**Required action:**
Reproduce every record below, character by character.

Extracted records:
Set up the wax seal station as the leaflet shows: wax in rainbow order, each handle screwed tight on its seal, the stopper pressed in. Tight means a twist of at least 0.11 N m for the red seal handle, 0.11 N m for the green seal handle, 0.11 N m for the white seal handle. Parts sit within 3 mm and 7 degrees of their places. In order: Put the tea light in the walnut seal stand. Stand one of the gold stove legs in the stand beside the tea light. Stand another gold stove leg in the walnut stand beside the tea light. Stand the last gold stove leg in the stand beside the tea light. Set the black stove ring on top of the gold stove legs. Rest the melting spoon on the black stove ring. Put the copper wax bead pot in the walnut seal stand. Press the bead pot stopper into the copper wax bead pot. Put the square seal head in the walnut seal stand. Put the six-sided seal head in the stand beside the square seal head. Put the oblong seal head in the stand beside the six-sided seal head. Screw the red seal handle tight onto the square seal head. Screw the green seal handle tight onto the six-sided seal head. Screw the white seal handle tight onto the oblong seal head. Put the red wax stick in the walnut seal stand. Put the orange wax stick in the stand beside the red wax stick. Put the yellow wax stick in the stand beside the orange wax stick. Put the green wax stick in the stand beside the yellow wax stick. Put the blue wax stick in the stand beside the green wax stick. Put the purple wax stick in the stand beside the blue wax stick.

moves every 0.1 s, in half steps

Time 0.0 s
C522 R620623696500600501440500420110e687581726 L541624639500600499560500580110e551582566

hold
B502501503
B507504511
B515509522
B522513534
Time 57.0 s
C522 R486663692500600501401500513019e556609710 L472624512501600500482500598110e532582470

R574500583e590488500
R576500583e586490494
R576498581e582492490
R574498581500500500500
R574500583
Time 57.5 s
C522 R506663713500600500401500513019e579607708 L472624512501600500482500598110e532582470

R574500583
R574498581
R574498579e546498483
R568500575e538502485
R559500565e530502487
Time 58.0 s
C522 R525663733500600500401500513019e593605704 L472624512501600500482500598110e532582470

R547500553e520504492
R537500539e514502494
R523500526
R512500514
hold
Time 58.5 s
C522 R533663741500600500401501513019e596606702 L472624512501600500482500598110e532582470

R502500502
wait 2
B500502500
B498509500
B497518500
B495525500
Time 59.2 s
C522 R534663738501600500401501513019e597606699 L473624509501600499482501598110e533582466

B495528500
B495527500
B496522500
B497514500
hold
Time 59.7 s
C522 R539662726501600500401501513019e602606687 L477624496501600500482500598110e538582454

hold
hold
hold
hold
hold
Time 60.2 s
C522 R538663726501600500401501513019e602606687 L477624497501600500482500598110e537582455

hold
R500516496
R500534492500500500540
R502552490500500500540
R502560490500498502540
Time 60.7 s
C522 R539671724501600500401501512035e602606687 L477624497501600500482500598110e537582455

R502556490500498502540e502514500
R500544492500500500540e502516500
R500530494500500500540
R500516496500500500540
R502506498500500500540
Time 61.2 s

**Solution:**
Set up the wax seal station as the leaflet shows: wax in rainbow order, each handle screwed tight on its seal, the stopper pressed in. Tight means a twist of at least 0.11 N m for the red seal handle, 0.11 N m for the green seal handle, 0.11 N m for the white seal handle. Parts sit within 3 mm and 7 degrees of their places. In order: Put the tea light in the walnut seal stand. Stand one of the gold stove legs in the stand beside the tea light. Stand another gold stove leg in the walnut stand beside the tea light. Stand the last gold stove leg in the stand beside the tea light. Set the black stove ring on top of the gold stove legs. Rest the melting spoon on the black stove ring. Put the copper wax bead pot in the walnut seal stand. Press the bead pot stopper into the copper wax bead pot. Put the square seal head in the walnut seal stand. Put the six-sided seal head in the stand beside the square seal head. Put the oblong seal head in the stand beside the six-sided seal head. Screw the red seal handle tight onto the square seal head. Screw the green seal handle tight onto the six-sided seal head. Screw the white seal handle tight onto the oblong seal head. Put the red wax stick in the walnut seal stand. Put the orange wax stick in the stand beside the red wax stick. Put the yellow wax stick in the stand beside the orange wax stick. Put the green wax stick in the stand beside the yellow wax stick. Put the blue wax stick in the stand beside the green wax stick. Put the purple wax stick in the stand beside the blue wax stick.

moves every 0.1 s, in half steps

Time 0.0 s
C522 R620623696500600501440500420110e687581726 L541624639500600499560500580110e551582566

hold
B502501503
B507504511
B515509522
B522513534
Time 57.0 s
C522 R486663692500600501401500513019e556609710 L472624512501600500482500598110e532582470

R574500583e590488500
R576500583e586490494
R576498581e582492490
R574498581500500500500
R574500583
Time 57.5 s
C522 R506663713500600500401500513019e579607708 L472624512501600500482500598110e532582470

R574500583
R574498581
R574498579e546498483
R568500575e538502485
R559500565e530502487
Time 58.0 s
C522 R525663733500600500401500513019e593605704 L472624512501600500482500598110e532582470

R547500553e520504492
R537500539e514502494
R523500526
R512500514
hold
Time 58.5 s
C522 R533663741500600500401501513019e596606702 L472624512501600500482500598110e532582470

R502500502
wait 2
B500502500
B498509500
B497518500
B495525500
Time 59.2 s
C522 R534663738501600500401501513019e597606699 L473624509501600499482501598110e533582466

B495528500
B495527500
B496522500
B497514500
hold
Time 59.7 s
C522 R539662726501600500401501513019e602606687 L477624496501600500482500598110e538582454

hold
hold
hold
hold
hold
Time 60.2 s
C522 R538663726501600500401501513019e602606687 L477624497501600500482500598110e537582455

hold
R500516496
R500534492500500500540
R502552490500500500540
R502560490500498502540
Time 60.7 s
C522 R539671724501600500401501512035e602606687 L477624497501600500482500598110e537582455

R502556490500498502540e502514500
R500544492500500500540e502516500
R500530494500500500540
R500516496500500500540
R502506498500500500540
Time 61.2 s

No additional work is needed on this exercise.